Bailando por un sueño (Argentina)

Bailando por un sueño es un segmento del programa argentino Showmatch, que se emite por eltrece y es conducido por Marcelo Tinelli. Es la adaptación argentina del formato mexicano de Bailando con las estrellas, Bailando por un sueño, que se caracterizó por las fuertes polémicas entre los participantes y el jurado, distinguiéndola de otras versiones del programa.

Originalmente, el formato del programa consistía en que una celebridad bailara con un bailarín aficionado llamado soñador. Ellos tenían que demostrar sus habilidades en varios estilos con el fin de concretar el sueño del bailarín amateur. Sin embargo, desde la 5.ª edición, en 2008, el espectáculo consiste en una competencia de baile estándar conformada por una celebridad y un bailarín profesional u otro famoso, representando ambos a una organización benéfica. Varios soñadores de primeras temporadas regresaron como profesionales en años posteriores.

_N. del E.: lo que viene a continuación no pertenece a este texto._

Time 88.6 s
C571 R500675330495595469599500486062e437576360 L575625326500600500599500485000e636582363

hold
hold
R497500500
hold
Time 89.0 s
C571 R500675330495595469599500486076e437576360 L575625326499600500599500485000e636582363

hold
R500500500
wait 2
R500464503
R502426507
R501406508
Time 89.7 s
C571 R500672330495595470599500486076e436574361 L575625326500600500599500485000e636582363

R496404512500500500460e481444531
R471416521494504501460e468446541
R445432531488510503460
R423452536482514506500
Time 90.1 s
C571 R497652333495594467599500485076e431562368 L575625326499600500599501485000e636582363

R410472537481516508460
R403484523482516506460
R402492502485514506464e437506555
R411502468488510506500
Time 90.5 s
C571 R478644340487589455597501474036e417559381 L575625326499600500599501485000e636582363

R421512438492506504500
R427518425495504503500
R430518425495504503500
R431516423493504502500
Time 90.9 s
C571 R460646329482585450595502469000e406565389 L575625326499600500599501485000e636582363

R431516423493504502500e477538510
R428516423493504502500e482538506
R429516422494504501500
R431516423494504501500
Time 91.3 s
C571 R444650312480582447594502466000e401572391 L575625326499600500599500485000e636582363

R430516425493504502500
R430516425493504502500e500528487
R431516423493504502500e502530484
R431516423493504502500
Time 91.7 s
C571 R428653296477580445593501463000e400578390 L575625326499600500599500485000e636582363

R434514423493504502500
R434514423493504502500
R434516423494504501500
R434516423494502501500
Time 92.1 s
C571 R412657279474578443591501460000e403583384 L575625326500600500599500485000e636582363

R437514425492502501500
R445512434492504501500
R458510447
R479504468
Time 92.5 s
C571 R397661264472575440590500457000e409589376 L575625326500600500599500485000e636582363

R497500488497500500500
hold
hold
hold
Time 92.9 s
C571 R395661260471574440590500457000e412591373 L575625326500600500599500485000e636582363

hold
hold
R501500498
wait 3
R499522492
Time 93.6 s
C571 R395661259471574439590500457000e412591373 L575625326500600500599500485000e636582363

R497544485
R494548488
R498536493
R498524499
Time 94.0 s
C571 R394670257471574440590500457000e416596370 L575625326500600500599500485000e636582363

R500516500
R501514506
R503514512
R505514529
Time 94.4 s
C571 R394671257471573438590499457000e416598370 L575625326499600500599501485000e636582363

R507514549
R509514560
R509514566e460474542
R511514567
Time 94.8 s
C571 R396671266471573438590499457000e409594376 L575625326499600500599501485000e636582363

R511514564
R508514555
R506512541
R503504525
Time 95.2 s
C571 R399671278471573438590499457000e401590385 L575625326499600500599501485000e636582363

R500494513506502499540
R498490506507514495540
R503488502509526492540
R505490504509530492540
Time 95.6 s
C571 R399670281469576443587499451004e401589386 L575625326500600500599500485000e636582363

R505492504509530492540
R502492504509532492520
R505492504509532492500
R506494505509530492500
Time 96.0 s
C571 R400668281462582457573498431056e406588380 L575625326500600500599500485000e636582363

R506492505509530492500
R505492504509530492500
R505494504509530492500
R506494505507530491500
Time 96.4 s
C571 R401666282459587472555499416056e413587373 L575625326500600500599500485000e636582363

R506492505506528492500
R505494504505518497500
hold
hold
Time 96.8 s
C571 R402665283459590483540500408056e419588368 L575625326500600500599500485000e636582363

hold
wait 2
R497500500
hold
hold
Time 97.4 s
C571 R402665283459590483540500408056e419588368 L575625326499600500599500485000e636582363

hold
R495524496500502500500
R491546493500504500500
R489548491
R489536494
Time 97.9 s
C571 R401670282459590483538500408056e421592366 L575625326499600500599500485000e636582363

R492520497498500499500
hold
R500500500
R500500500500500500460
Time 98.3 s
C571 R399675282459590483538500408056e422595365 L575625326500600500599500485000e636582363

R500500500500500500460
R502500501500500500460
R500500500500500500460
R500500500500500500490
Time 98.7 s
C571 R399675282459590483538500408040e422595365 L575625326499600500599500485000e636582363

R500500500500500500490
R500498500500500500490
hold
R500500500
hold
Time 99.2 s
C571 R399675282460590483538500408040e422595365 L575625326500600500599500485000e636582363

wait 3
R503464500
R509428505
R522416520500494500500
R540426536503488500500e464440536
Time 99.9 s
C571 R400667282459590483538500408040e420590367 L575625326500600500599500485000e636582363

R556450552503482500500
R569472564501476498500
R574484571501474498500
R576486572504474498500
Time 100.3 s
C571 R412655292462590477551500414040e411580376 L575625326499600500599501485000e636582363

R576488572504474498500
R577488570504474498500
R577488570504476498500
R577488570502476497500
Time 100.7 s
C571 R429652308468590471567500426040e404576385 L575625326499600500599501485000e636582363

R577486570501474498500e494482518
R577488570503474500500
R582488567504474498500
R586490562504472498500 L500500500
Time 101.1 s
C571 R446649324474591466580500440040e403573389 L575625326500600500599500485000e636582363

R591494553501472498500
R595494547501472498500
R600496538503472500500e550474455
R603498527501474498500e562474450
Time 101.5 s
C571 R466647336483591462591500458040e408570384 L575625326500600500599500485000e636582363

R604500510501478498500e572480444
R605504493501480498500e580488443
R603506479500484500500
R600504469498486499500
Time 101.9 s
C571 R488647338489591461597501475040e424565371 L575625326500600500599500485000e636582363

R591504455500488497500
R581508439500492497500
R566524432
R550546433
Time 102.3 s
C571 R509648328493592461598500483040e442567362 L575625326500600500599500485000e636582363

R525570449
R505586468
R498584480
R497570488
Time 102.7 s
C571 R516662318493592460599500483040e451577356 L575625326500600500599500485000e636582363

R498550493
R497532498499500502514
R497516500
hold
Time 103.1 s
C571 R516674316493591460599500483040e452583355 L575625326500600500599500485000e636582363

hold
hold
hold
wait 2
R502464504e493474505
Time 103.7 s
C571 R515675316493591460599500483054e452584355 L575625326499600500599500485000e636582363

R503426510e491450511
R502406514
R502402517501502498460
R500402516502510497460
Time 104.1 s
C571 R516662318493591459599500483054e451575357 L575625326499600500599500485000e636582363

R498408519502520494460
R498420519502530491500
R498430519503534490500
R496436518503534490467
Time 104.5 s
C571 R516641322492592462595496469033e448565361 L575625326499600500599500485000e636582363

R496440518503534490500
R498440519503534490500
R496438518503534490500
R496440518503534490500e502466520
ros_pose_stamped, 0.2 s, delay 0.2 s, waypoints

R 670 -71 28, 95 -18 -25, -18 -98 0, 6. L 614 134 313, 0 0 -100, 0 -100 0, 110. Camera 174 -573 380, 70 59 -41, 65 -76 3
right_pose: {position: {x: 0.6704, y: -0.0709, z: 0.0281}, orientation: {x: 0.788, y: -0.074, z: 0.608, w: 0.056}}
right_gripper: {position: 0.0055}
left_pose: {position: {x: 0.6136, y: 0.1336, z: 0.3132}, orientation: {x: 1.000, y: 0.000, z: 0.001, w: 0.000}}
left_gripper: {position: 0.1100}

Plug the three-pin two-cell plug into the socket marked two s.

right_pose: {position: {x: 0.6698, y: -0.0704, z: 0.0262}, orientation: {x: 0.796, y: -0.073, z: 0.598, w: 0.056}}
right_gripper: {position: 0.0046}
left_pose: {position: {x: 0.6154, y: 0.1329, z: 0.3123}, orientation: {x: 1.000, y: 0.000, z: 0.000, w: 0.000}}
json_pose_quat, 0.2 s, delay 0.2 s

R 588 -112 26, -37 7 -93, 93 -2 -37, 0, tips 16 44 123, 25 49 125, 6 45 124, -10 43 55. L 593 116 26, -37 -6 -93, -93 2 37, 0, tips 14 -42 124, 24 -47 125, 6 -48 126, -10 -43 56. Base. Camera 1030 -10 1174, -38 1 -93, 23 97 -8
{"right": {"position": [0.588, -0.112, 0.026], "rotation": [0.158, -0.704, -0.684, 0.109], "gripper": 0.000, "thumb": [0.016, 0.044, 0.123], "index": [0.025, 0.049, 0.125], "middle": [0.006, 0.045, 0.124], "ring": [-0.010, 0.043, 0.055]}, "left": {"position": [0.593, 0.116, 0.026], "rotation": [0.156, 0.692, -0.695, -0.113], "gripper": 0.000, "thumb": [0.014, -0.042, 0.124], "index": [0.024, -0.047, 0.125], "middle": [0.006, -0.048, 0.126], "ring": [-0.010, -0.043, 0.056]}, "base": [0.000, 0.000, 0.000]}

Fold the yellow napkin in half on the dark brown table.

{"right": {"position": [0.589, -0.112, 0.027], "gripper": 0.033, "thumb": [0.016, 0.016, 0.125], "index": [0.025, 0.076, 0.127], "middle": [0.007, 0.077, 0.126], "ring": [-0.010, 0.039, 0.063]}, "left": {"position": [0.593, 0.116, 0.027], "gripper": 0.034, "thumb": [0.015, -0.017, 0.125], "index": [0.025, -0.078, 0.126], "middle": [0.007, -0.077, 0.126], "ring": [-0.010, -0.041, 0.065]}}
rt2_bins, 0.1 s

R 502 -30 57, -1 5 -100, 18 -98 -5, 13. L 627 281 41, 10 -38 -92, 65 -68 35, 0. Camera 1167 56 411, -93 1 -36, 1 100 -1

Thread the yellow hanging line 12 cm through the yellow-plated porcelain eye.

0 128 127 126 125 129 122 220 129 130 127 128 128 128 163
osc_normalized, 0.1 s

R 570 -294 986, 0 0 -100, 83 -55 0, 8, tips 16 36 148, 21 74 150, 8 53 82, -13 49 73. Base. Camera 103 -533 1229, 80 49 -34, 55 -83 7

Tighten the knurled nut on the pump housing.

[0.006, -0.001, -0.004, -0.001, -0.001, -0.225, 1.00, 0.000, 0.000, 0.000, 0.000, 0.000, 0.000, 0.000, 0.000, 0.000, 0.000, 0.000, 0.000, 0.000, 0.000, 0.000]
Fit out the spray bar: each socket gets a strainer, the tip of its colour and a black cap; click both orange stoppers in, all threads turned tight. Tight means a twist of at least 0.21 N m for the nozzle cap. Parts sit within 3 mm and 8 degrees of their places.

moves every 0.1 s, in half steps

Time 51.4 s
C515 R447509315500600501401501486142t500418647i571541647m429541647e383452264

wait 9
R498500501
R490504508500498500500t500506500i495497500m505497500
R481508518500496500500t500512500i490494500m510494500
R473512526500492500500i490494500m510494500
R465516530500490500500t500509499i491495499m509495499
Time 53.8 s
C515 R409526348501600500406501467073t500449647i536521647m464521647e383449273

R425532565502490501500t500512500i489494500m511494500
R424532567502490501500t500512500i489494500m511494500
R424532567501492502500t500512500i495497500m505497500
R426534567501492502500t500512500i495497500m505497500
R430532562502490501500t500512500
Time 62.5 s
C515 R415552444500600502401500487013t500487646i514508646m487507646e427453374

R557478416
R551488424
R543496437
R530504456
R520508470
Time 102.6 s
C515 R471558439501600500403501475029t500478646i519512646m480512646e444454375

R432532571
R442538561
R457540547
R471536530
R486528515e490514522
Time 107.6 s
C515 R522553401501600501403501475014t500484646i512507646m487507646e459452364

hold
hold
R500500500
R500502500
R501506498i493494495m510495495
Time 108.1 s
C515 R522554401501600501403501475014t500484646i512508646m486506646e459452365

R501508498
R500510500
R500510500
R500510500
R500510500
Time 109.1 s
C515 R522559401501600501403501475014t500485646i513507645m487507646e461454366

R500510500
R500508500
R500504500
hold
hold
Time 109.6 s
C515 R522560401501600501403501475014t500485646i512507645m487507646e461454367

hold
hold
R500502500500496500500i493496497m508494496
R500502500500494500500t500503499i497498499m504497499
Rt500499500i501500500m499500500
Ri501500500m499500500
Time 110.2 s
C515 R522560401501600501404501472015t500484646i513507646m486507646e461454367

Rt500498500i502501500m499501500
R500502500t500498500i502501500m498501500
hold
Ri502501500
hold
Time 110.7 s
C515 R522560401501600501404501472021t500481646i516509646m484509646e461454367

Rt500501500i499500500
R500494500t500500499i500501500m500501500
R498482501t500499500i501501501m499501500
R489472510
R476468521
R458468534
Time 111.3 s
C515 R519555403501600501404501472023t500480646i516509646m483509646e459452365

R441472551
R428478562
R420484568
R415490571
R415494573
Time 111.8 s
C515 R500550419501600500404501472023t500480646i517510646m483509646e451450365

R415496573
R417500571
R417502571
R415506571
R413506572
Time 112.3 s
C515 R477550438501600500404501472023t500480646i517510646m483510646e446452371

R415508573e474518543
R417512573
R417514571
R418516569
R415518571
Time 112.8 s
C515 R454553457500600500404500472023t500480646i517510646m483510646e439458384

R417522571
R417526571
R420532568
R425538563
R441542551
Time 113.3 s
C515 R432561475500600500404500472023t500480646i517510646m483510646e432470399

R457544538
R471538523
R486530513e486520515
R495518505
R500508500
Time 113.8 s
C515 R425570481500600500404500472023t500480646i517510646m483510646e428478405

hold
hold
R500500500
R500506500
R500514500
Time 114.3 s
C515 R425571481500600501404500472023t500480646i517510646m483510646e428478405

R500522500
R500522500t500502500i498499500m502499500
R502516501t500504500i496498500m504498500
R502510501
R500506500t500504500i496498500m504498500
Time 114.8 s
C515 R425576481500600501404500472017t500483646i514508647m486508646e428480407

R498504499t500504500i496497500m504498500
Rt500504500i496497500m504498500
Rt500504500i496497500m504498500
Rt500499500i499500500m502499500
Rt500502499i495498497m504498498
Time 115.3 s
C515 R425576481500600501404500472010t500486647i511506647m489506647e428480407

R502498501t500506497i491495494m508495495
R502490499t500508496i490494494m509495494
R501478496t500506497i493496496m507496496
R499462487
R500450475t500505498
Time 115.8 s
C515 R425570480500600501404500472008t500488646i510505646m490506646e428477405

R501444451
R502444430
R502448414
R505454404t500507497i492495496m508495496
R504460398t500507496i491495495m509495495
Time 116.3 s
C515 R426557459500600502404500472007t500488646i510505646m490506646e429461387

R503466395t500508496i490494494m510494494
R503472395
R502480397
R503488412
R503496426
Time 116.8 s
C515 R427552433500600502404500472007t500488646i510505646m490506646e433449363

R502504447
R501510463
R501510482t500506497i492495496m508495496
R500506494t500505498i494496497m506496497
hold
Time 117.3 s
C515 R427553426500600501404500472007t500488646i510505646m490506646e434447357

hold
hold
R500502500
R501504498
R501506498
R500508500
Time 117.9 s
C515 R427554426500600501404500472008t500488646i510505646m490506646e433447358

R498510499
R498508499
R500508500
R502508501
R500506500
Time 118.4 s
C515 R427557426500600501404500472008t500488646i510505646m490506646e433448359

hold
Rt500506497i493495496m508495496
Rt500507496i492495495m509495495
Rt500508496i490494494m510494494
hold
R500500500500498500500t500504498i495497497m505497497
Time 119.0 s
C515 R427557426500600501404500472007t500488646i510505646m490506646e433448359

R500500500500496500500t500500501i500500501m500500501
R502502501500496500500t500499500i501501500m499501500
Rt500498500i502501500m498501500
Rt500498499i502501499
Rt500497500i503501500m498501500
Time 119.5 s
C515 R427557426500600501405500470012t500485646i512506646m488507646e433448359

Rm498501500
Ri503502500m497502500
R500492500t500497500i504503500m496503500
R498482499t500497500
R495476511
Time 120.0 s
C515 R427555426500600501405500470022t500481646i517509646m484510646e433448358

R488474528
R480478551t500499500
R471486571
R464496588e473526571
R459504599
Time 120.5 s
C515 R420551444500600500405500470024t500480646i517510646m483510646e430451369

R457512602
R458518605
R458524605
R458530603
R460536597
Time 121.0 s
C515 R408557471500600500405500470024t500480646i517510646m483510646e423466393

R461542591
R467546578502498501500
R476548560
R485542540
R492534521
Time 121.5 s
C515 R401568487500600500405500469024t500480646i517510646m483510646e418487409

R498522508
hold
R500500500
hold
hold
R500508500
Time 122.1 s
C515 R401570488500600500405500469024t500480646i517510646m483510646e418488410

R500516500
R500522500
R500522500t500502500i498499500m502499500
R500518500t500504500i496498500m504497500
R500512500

A diferencia de otras versiones internacionales, el programa se emite cuatro veces a la semana y las ediciones duran entre siete y nueve meses, ya que incluye un gran número de concursantes. Esto significa que las parejas bailan un solo estilo por gala y todo el proceso se lleva a varias emisiones para completar, por lo que todas las parejas restantes no bailan en una misma emisión.

Historia

El certamen original fue creado y emitido por primera vez en México. Debido a su éxito, la productora argentina Ideas del Sur compró los derechos a la productora Televisa. El éxito fue inmediato, de modo que la producción lo adaptó a otros géneros, como el canto (" Cantando por un sueño"), el patinaje artístico sobre hielo (" Patinando por un sueño") y la sexta edición musical (" Bailando por un sueño 2009"), así como también una edición infantil (" Bailando Kids"). Además, Ideas del Sur creó un reality show cuyo premio consistía en participar en "Bailando por un sueño", llamado Soñando por bailar.

En el concurso una pareja conformada por una personalidad del espectáculo, el deporte o a veces de la política y un bailarín amateur o profesional debían demostrar sus destrezas para el baile en diferentes ritmos musicales. Cada pareja recibía la crítica y puntaje de un jurado. Aquellas parejas que no llegaron a alcanzar una puntuación establecida debían bailar una vez más, tras lo cual el jurado elegía "salvar" a un determinado número de parejas hasta que solo quedaran dos. Una de ellas quedaba luego eliminada mediante el voto del público a través de mensajes de texto o llamadas telefónicas.

Cuando quedaban cuatro parejas restantes en el certamen se realizaba un sorteo para que estas se enfrentaran en duelos. Las dos parejas ganadoras se enfrentaban en una final, en la que solo el público tiene la decisión de proclamar un ganador.